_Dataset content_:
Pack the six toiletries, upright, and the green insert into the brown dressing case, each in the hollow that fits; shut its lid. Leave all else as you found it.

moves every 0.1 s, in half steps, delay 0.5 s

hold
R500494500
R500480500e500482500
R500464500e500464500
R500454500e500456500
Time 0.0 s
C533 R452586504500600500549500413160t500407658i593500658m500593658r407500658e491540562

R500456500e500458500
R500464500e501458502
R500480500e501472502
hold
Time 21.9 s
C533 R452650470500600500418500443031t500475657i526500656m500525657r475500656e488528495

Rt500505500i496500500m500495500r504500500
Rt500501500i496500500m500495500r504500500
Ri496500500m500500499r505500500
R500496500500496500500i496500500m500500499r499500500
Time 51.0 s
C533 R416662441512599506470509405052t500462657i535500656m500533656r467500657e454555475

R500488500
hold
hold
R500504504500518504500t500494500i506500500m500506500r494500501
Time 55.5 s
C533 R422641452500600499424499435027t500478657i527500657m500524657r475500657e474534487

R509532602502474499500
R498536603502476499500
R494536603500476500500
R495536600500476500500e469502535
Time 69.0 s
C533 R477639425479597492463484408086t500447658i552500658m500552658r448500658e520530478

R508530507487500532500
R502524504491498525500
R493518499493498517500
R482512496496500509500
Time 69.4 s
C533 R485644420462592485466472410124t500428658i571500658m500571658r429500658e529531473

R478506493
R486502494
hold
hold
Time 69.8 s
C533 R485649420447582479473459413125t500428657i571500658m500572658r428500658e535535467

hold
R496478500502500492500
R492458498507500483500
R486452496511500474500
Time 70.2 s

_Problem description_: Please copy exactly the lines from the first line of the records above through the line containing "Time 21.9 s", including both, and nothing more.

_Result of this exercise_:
Pack the six toiletries, upright, and the green insert into the brown dressing case, each in the hollow that fits; shut its lid. Leave all else as you found it.

moves every 0.1 s, in half steps, delay 0.5 s

hold
R500494500
R500480500e500482500
R500464500e500464500
R500454500e500456500
Time 0.0 s
C533 R452586504500600500549500413160t500407658i593500658m500593658r407500658e491540562

R500456500e500458500
R500464500e501458502
R500480500e501472502
hold
Time 21.9 s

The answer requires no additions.